Der große Vorteil der Variotronic besteht in der Verstellung des Zündzeitpunktes. Mit zunehmender Drehzahl erfolgt der Zündzeitpunkt später, also näher am oberen Totpunkt. Damit kann man im unteren Drehzahlbereich größere Vorzündungswerte fahren und hier mehr Drehmoment erreichen - ohne dabei im oberen Drehzahlbereich die Gefahr einer zu heißen Verbrennung in kauf nehmen zu müssen.
Die Zündung verstellt um bis zu 8° (Beispiel: Leerlauf 20° VOT - 2.000 U/min 23° VOT - 5.000 U/min 21° VOT - 8.000 U/min 15° VOT). Detaillierte Infos findest Du im Datenblatt, das zum Download bereit steht.
Die Zündung hat sich sowohl im Alltagsbetrieb bewährt, als auch in Prüfstandstests.

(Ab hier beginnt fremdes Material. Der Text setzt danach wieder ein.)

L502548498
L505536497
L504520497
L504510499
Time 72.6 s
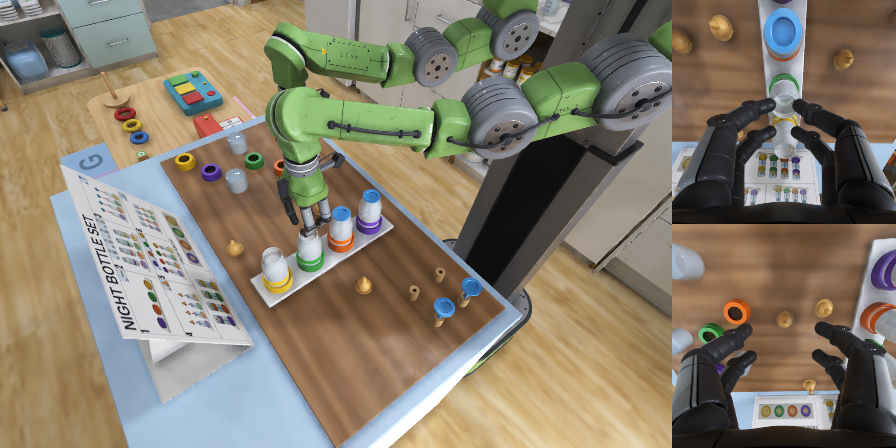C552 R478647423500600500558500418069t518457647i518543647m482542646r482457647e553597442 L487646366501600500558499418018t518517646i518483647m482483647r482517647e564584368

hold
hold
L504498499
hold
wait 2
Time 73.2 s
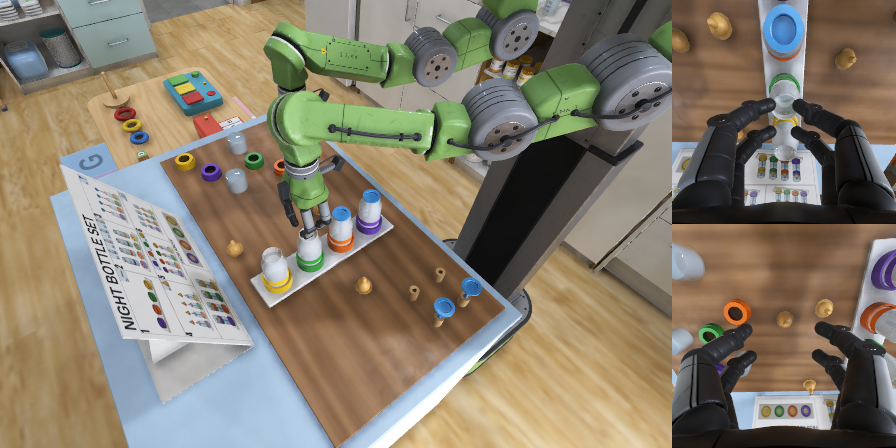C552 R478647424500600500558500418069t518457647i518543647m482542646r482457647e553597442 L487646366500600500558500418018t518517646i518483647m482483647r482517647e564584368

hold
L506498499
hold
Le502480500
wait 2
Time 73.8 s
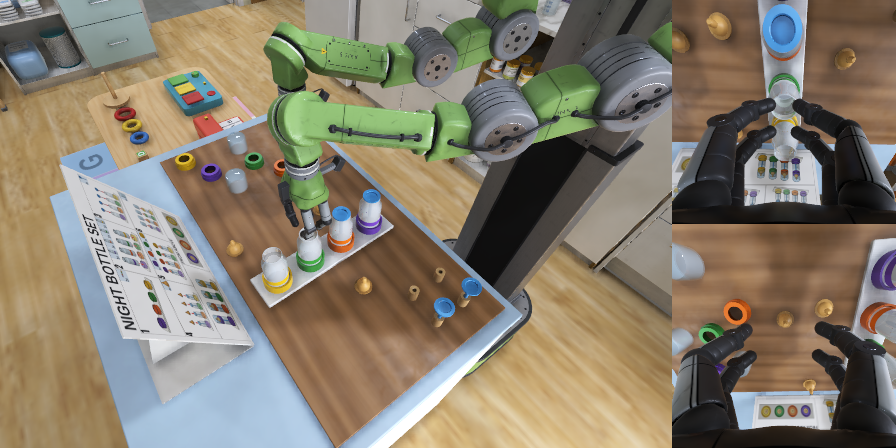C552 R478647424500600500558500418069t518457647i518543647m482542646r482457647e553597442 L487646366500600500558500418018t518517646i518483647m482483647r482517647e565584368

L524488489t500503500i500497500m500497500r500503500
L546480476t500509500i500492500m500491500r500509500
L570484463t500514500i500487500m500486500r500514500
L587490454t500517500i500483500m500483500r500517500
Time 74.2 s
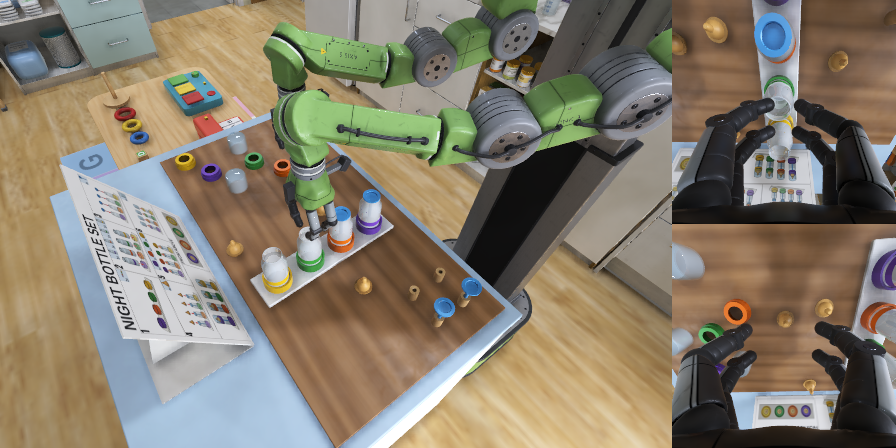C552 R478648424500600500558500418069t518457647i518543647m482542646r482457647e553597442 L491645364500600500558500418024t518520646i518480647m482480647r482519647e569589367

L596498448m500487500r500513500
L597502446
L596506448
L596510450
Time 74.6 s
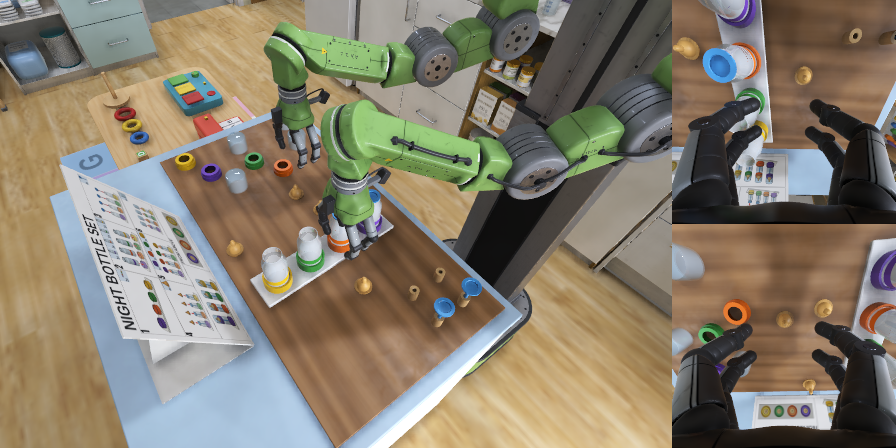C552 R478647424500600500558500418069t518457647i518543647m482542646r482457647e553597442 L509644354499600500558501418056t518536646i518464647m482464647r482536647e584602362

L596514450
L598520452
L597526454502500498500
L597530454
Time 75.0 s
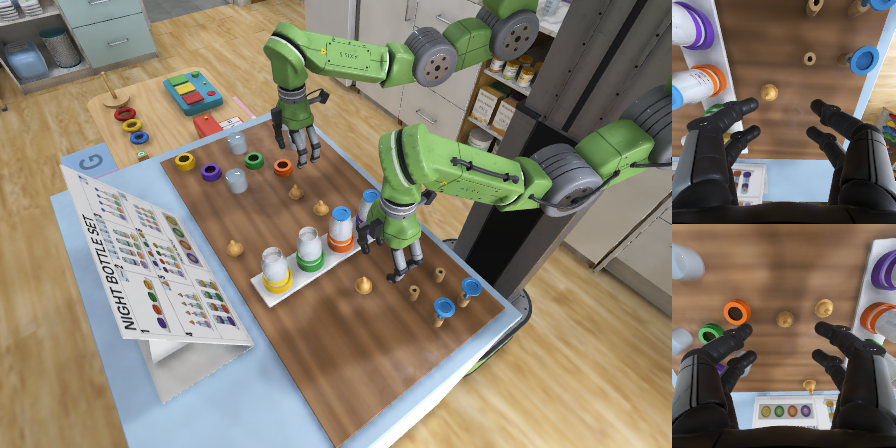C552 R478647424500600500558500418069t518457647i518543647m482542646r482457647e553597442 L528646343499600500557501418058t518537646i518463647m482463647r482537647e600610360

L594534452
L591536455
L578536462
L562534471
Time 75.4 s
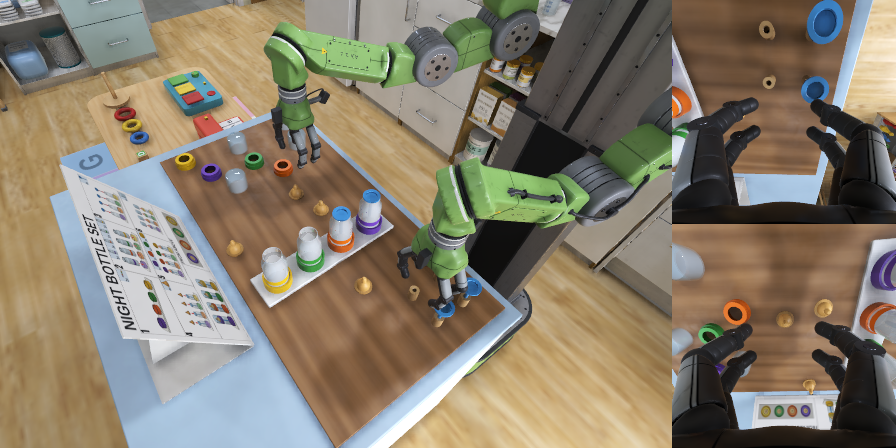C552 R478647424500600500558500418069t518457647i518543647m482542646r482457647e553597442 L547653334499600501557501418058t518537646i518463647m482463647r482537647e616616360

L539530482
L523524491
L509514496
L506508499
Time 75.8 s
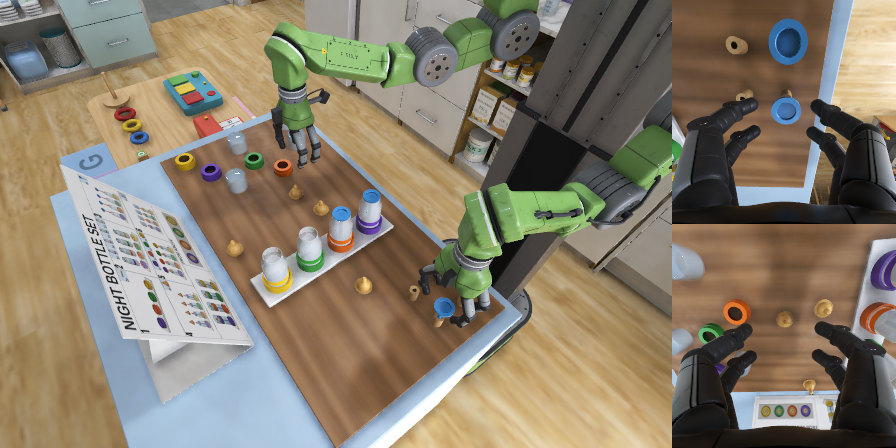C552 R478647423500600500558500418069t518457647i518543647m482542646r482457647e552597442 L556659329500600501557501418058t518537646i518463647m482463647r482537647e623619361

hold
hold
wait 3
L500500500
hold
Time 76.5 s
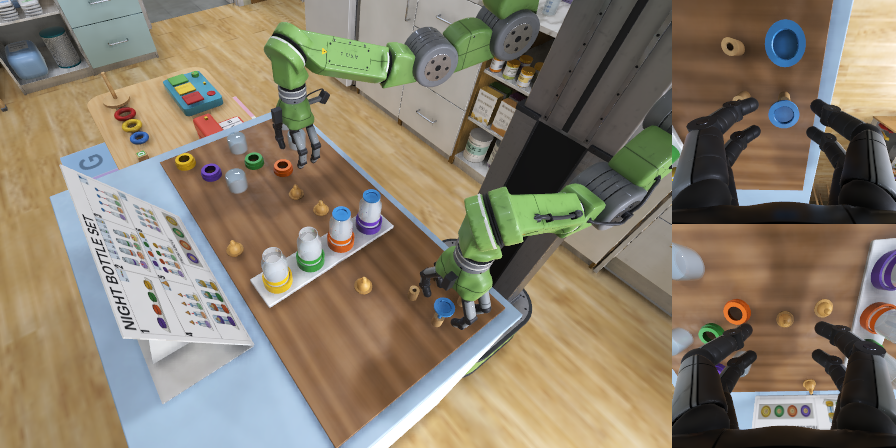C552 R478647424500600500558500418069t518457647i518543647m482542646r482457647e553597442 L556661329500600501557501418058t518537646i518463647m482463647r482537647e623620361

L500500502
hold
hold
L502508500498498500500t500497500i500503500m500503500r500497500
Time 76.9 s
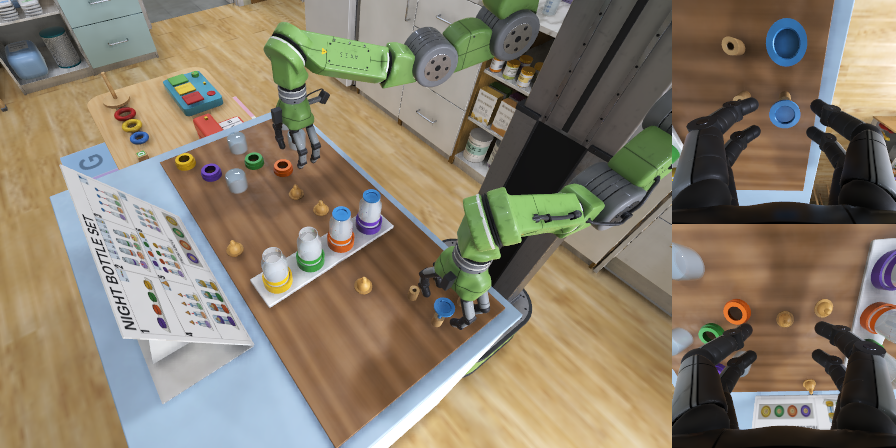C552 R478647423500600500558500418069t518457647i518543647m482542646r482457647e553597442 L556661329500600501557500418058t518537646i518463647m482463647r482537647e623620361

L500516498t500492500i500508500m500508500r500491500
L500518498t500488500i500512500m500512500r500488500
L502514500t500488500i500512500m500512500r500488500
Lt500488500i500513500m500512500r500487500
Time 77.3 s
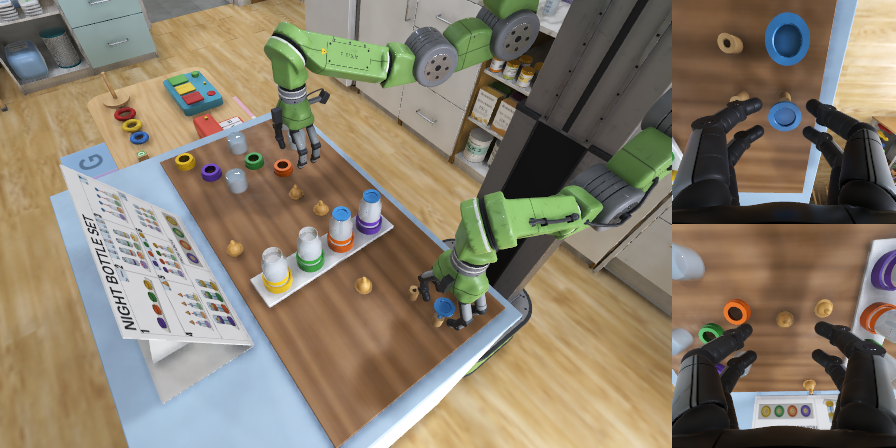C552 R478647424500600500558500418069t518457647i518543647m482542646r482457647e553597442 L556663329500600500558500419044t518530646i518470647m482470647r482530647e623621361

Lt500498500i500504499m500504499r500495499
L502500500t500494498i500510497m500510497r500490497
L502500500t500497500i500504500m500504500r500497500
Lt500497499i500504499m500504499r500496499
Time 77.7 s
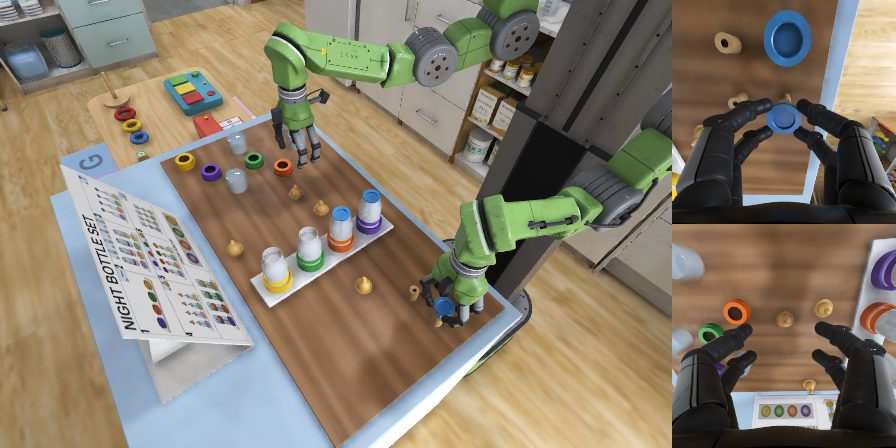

High Performance Zündung, mit der man das letzte Quentchen aus dem Motor raus holt, ohne dabei an Alltagstauglichkeit Einbußen hinzunehmen. Die Leistung der Lichtmaschine liegt bei ca.90W und die Versorgung des Bordnetzes erfolgt wahlweise mit AC oder DC.

TIPP:
Bei nahezu

allen Kurbelwellen wird der Kraftschluss zwischen Welle und Schwungrad ausschließlich über den Konus hergestellt. Der sogenannte Halbmondkeil (eigentlich Passfeder genannt) dient dabei lediglich zum exakten positionieren des Schwungrades zur Kurbelwelle. Damit wird lediglich der richtige Zündzeitpunkt sichergestellt. Damit auch bei sehr stark leistungsgesteigerten Motore und den damit einhergehenden höheren Beschleunigungskräften für das Schwungrad weder der Kurbelwellenstumpf noch das Polrad schaden nehmen kann, ist es immer ratsam diese wichtige Verbindungsstelle zu kontrollieren. Ein minimaler Winkelfehler im Konus reicht bereits aus um die verfügbare Fläche zur Kraftübertragung auf ein Minimum zu reduzieren. Als Ergebnis schert der Halbmond ab und erzeugt riefen auf der Konusoberfläche. Um dies von vorneherein zu verhindern verwendet man sogenannte Ventileinschleifpaste aus dem Werkstattbedarf (z.B. von Teroson). Damit werden die Ventile im Zylinderkopf eines Viertakters in ihren Sitz eingeschliffen. Sie besteht aus Korund das in einer zähen Paste eingebunden ist. Man nimmt eine kleine Menge davon, streicht diese auf den Konus der Kurbelwelle und setzt nun das Schwungrad darauf (Halbmond vorher natürlich entfernen). Nun wird, Idealerweise mit blockierter Kurbelwelle, das Polrad mit sanftem Druck je eine halbe Umdrehung nach links und nach rechts gedreht. Nach einigen Malen das Schwungrad um ca. 120° versetzen und das gleiche noch einige Male wiederholen. Zwischendurch das Tragbild kontrollieren. Dieses sollte durchgängig eine mattiert-graue Oberfläche beider Bauteile zeigen. Wenn dieser Zustand erreicht ist müssen sowohl der Konus wie auch der Kurbelwellenstumpf penibelst gereinigt werden. Andernfalls kann zurückgebliebene Paste eine spätere Demontage des Polrades extrem erschweren.